20 Aprile 2025 - 09:33:17

di Tommaso Cotellessa

Mille occhi non bastano per raccontare una città, se la si guarda sempre dalla stessa prospettiva.
Infatti una città si compone di strati, di frammenti, di storie che si intrecciano e la rendono complessa, articolata, spesso contraddittoria. Non è perciò raro che un cittadino veda dissolversi la sua certezza di conoscere il proprio territorio, quando si trova di fronte a realtà e condizioni che credeva impensabili.

Proprio quest’ultima è la sensazione che si prova quando ci si avvicina al tema dei minori non accompagnati, questi giovani sembrano infatti cittadini di un’altra città, nascosta e dinanzi alla quale i più voltano le spalle. Uno strato che resta ai margini, nascosto e silenzioso, di cui si parla solo quando fa rumore e anche in quei casi le uniche parole che si spendono sono di repressione.

Questo strato della città, fatto di giovani vite alla ricerca di un futuro tutto da costruire, può essere osservato in due modi: si può voltare lo sguardo, scegliere di non vedere, oppure impegnarsi a rendere visibile ciò che sembra invisibile.

È proprio questo secondo sguardo che ha dato vita a un documento prezioso, meritevole di diffusione, riflessione ed emulazione. Parliamo del documentario realizzato dal giovane aquilano Gabriele Ferrara, nato da un’idea di Bouchib Gamal con il patrocinio dell’Ordine degli psicologi d’Abruzzo.

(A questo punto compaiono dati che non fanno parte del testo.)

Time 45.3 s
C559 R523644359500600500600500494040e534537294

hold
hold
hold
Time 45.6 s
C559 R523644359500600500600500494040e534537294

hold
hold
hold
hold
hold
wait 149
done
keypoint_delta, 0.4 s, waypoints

Il lavoro in questione si addentra nella difficile condizione vissuta a L’Aquila dai cosiddetti “minori non accompagnati”: tanti giovani che approdano nella nostra città senza famiglia, spesso senza un adeguato sistema di accoglienza.

Il documentario, intitolato “Devianza giovanile e integrazione: il caso dei minori stranieri a L’Aquila”, ci guida dentro quella città invisibile, non moltiplicando gli occhi che osservano – come spesso accade con approcci repressivi – ma scegliendo uno sguardo più profondo, più attento, più vero.

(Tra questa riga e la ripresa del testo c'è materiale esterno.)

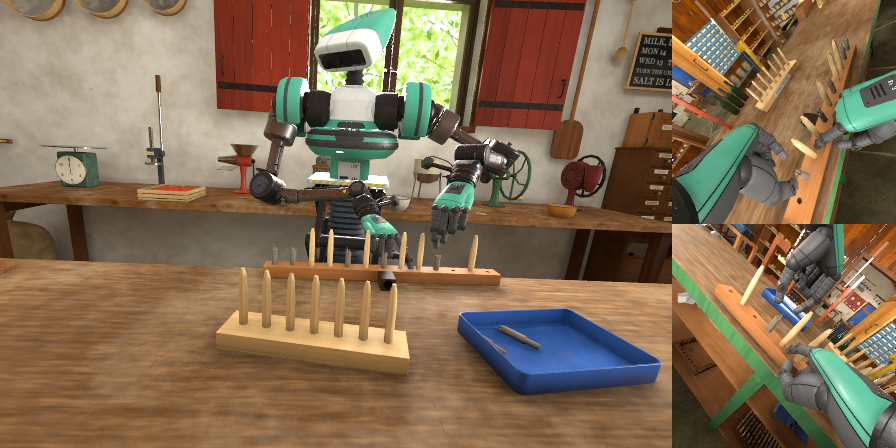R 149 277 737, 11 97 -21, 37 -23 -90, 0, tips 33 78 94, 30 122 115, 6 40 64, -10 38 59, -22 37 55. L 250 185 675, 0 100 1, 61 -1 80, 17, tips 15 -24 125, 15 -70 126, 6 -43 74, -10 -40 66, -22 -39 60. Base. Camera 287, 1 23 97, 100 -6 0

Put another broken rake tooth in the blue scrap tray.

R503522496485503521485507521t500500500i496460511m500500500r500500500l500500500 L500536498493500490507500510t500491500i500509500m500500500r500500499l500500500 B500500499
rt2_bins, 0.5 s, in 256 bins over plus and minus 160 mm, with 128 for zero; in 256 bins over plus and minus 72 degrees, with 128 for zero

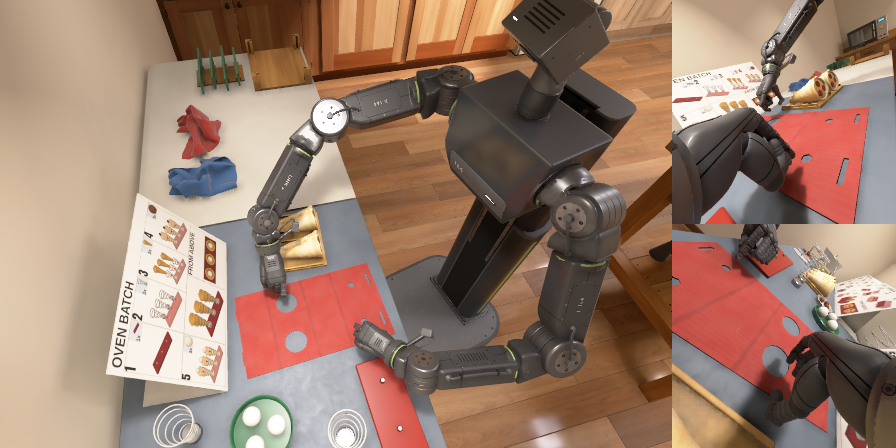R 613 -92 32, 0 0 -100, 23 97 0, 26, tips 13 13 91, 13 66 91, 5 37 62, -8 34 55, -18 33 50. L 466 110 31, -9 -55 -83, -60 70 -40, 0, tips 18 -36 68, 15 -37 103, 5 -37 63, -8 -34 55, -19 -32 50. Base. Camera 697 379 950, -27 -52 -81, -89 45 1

Ci sono infatti ragazze e ragazzi per i quali diventare maggiorenni significa trovarsi improvvisamente soli, in una corsa contro il tempo. A diciott’anni, c’è chi si sente ancora un bambino e avrebbe bisogno dei propri genitori; e c’è chi, raggiunta la maggiore età, ha solo 60 giorni per trovare un lavoro e una casa, altrimenti rischia di essere considerato un “irregolare”. Le regole, a volte, sembrano non valere per tutti allo stesso modo.

In poco più di un’ora Ferrara ha raccolto le testimonianze di chi ogni giorno lavora per un’integrazione possibile, di chi affronta le complessità – a volte inutili – della macchina amministrativa, e di chi cerca di leggere psicologicamente questo fenomeno, spesso ignorato ma estremamente rilevante.
Ma soprattutto, viene data voce ai protagonisti: a chi cerca di costruirsi una vita in mezzo a questa bufera silenziosa.

Il valore sociale di questo progetto è enorme, e può essere paragonato – per portare un esempio illustre – al film Io Capitano di Matteo Garrone. Là dove Garrone si ferma all’approdo sulle coste italiane, Ferrara prosegue il racconto, indagando il “dopo”: quella permanenza difficile, dove i sogni si scontrano con ostacoli duri e con una politica spesso ostile all’integrazione reale.

Eppure, la nostra città, fin dalla sua fondazione, si è definita come aperta e accogliente, ben oltre ogni forma di aristocrazia o nobiltà. Lo ricorda anche la Fontana della Rivera, uno dei monumenti più antichi dell’Aquila, dove è inciso: “Il lavoro e l’onestà fanno essere cittadini dell’Aquila”. Non il sangue, né la dinastia.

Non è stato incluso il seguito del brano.